If you look up the word arbitrage in Merriam-Webster’s, you’ll find this definition: “The nearly simultaneous purchase and sale of securities or foreign exchange in different markets in order to profit from price discrepancies.”

As you might expect, this sort of financial sleight of hand is risky business. Win at it, and you can make a fortune. Lose, and you might even find yourself behind bars.

Robert Miller understands the fine line between these two outcomes very, very well. And up to this point, the 60-year-old billionaire hedge fund wizard has landed on the right side of the law and ledger. He’s a silver fox with a platinum portfolio, the envy of Wall Street and the toast of Forbes magazine.

So Robert decides it’s time to get out while he’s ahead, to sell his lucrative business to a suitor willing to spend half a billion dollars on it. His family doesn’t really understand his decision, especially his daughter, Brooke, who’s the chief investment officer for his company. After all, they’re still raking in millions a month while other companies struggle against stiff economic headwinds.

What Brooke doesn’t know is that Robert isn’t selling the company because he wants to. No, his hand has been forced by a risky bet on a Russian copper mine that left a massive $400 million sinkhole in the middle of his balance sheet—a hole that’s been temporarily and secretly filled by a loan from a wealthy (but increasingly impatient) peer and by a totally separate set of books sent to auditors.
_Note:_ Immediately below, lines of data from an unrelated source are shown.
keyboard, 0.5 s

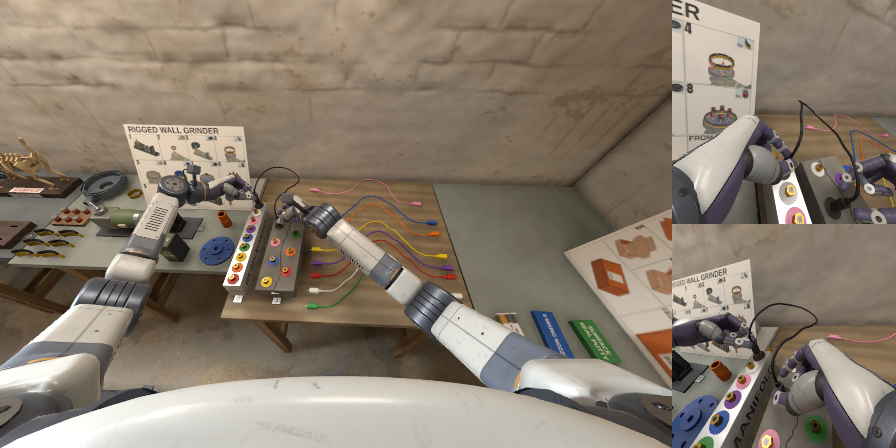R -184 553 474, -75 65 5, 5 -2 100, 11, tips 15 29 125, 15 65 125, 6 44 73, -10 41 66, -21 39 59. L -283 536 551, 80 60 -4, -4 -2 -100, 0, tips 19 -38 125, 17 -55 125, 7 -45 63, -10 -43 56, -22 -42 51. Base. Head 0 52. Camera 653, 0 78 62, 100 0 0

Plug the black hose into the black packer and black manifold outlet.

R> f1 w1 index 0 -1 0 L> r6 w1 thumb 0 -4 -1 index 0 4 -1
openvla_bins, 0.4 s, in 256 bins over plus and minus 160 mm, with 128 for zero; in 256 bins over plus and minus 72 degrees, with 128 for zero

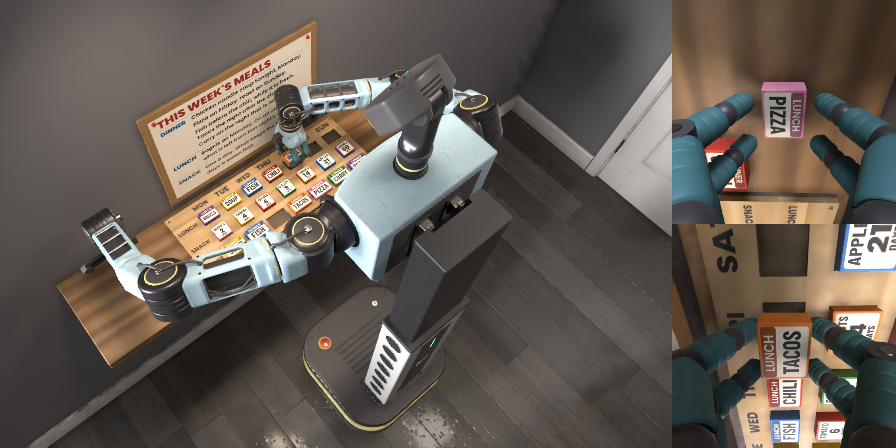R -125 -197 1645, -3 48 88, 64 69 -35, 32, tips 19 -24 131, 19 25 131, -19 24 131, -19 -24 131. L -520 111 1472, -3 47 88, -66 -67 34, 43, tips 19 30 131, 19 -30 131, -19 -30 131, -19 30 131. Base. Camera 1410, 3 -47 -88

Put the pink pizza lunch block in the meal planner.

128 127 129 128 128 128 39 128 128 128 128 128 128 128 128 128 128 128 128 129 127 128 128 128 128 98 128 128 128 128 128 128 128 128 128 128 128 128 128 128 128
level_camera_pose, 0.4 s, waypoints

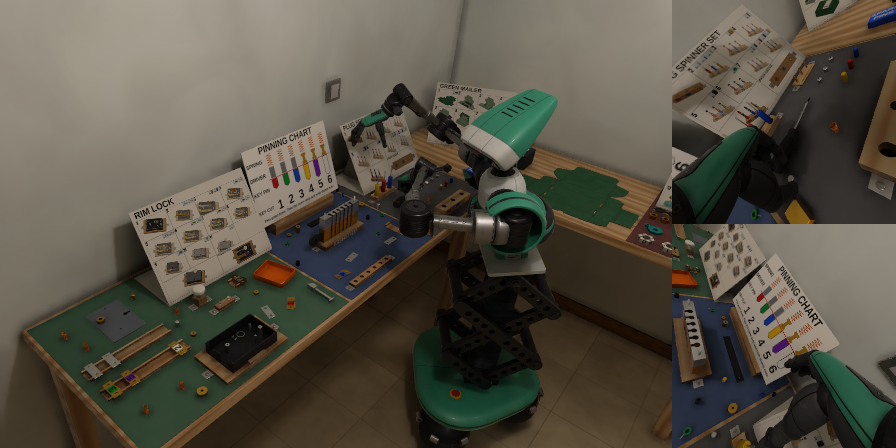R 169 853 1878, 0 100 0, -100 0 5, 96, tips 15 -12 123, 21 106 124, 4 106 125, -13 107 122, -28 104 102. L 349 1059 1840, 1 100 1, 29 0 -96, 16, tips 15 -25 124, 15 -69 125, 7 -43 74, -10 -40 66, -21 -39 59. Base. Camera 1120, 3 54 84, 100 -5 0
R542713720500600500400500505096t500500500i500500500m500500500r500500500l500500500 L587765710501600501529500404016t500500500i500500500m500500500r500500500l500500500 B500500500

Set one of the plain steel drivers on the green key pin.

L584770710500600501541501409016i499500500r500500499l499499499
If Robert can just get the deal closed, no one ever has to know. If he can’t, well, we’ve already covered that whole prison thing.

But that’s not Robert’s only secret. Nor the only secret on the verge of unraveling, for that matter.

Despite his seemingly happy home life—Robert’s wife, Ellen, his children and grandchildren have just thrown him a big 60th birthday party—the businessman has been indulging an ongoing affair with a young artist named Julia. She’s impatient for him to leave Ellen and deeply frustrated that she always ends up with the leftover time after Robert tends to his other responsibilities.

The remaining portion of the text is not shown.